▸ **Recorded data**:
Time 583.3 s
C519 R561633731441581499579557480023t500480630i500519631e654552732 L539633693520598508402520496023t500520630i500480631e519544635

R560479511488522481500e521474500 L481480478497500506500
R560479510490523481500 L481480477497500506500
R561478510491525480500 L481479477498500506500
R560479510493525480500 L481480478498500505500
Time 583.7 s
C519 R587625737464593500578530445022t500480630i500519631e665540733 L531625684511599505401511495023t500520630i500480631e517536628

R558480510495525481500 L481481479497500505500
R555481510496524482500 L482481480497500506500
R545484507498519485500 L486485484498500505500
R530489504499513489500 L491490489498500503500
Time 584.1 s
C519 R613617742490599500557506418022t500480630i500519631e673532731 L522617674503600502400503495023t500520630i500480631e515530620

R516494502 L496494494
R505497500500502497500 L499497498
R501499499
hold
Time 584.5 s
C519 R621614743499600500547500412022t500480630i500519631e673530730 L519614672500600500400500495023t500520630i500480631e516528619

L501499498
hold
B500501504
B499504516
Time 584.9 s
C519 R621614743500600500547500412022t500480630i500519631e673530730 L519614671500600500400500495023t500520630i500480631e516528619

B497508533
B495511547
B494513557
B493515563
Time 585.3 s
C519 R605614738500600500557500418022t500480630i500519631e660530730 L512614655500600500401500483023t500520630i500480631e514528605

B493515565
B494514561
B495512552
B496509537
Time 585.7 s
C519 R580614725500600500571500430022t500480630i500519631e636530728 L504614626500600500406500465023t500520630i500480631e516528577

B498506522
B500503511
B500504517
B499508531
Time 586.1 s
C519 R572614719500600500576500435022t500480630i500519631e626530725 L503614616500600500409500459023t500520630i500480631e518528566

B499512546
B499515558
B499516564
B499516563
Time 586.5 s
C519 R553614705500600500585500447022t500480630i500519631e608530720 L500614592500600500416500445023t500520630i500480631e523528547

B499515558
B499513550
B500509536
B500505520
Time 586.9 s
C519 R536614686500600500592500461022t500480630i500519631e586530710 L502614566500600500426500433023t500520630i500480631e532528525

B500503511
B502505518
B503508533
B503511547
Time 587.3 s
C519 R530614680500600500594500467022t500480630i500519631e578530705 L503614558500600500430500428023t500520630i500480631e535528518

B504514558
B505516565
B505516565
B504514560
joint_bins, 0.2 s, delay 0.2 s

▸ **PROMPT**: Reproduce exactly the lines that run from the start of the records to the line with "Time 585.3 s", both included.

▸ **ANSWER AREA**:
Time 583.3 s
C519 R561633731441581499579557480023t500480630i500519631e654552732 L539633693520598508402520496023t500520630i500480631e519544635

R560479511488522481500e521474500 L481480478497500506500
R560479510490523481500 L481480477497500506500
R561478510491525480500 L481479477498500506500
R560479510493525480500 L481480478498500505500
Time 583.7 s
C519 R587625737464593500578530445022t500480630i500519631e665540733 L531625684511599505401511495023t500520630i500480631e517536628

R558480510495525481500 L481481479497500505500
R555481510496524482500 L482481480497500506500
R545484507498519485500 L486485484498500505500
R530489504499513489500 L491490489498500503500
Time 584.1 s
C519 R613617742490599500557506418022t500480630i500519631e673532731 L522617674503600502400503495023t500520630i500480631e515530620

R516494502 L496494494
R505497500500502497500 L499497498
R501499499
hold
Time 584.5 s
C519 R621614743499600500547500412022t500480630i500519631e673530730 L519614672500600500400500495023t500520630i500480631e516528619

L501499498
hold
B500501504
B499504516
Time 584.9 s
C519 R621614743500600500547500412022t500480630i500519631e673530730 L519614671500600500400500495023t500520630i500480631e516528619

B497508533
B495511547
B494513557
B493515563
Time 585.3 s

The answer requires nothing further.